After the start of the engine is completed, the starter switch 29 is turned 
off to render the transistor 32 inconductive. As a result, the conductive 
and inconductive states of the transistor 26 restore the aforementioned 
normal state which is controlled by the output signal of the r.p.m. 
detector 27. 
At the start of the engine, as has been described above, the operation of 
the circuit composed of the r.p.m. detector 27 and the transistor 26 for 
inhibiting the ignition operation is interrupted. As a result, the 
ignition circuit can be run at a remarkably small r.p.m. even at the start 
of the engine, so that the engine can be started even by a small-sized 
starter motor and a small-capacity battery. 
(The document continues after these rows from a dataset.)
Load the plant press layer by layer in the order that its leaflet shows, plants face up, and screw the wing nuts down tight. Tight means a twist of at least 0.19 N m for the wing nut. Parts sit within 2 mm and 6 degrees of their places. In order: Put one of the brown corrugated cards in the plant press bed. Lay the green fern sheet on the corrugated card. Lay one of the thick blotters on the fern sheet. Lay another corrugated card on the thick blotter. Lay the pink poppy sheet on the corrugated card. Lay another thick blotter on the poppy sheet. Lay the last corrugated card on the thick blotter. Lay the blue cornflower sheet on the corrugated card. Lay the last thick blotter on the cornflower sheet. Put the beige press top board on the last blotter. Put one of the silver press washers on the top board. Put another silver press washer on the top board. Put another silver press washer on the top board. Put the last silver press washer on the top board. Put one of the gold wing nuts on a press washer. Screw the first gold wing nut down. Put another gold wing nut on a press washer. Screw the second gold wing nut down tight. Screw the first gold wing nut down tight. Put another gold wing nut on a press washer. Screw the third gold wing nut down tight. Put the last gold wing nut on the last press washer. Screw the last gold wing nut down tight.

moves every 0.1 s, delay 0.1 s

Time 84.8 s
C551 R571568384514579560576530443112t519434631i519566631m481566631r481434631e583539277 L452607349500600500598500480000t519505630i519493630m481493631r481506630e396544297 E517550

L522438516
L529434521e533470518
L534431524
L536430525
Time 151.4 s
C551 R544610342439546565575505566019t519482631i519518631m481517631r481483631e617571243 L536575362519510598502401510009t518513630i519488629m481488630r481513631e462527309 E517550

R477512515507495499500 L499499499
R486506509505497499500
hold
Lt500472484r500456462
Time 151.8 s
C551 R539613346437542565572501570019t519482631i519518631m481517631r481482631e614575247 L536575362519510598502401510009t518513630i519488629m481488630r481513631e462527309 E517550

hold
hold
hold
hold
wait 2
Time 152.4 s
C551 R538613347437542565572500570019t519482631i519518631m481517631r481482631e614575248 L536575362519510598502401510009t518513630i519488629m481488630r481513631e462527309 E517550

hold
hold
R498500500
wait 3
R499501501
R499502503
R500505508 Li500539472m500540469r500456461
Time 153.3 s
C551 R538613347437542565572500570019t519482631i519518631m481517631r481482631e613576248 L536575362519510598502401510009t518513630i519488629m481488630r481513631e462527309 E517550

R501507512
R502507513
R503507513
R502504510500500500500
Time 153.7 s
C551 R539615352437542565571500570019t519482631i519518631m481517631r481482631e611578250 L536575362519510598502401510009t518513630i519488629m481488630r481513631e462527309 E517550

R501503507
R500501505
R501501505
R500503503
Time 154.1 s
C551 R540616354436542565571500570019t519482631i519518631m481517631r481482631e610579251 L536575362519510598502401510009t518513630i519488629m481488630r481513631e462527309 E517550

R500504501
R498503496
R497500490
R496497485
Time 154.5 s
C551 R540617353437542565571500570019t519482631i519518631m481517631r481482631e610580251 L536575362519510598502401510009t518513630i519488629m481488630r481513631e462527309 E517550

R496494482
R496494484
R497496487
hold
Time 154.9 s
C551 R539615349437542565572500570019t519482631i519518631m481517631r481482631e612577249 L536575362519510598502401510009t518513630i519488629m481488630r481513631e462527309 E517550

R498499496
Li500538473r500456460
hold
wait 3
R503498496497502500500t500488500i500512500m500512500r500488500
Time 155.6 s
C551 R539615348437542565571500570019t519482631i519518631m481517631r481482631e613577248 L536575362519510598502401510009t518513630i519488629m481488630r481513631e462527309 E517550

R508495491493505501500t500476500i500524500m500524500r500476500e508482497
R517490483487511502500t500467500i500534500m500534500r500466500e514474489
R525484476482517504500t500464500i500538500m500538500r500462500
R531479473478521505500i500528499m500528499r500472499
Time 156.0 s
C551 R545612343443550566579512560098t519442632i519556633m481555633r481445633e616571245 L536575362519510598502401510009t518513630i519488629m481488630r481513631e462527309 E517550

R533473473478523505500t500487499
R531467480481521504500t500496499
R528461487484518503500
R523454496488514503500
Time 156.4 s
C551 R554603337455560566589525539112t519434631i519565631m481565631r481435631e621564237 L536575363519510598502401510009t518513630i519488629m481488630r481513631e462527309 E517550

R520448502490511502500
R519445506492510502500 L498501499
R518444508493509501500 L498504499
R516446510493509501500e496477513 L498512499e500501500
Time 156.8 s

It will be clear from the foregoing description that, according to the 
present invention, the structure for making the operation of the igniting 
operation inhibiting circuit impossible at the engine start is added to 
the ignition device which is constructed to inhibit the igniting operation 
when the engine r.p.m. is at a low value satisfying the predetermined 
conditions. As a result, the igniting operation at low r.p.m. is made 
possible only at the engine start to drop the r.p.m. of the starter motor 
necessary for starting the engine to permit reduction of the size of the 
starter motor and the capacitor of the battery mounted on the vehicle.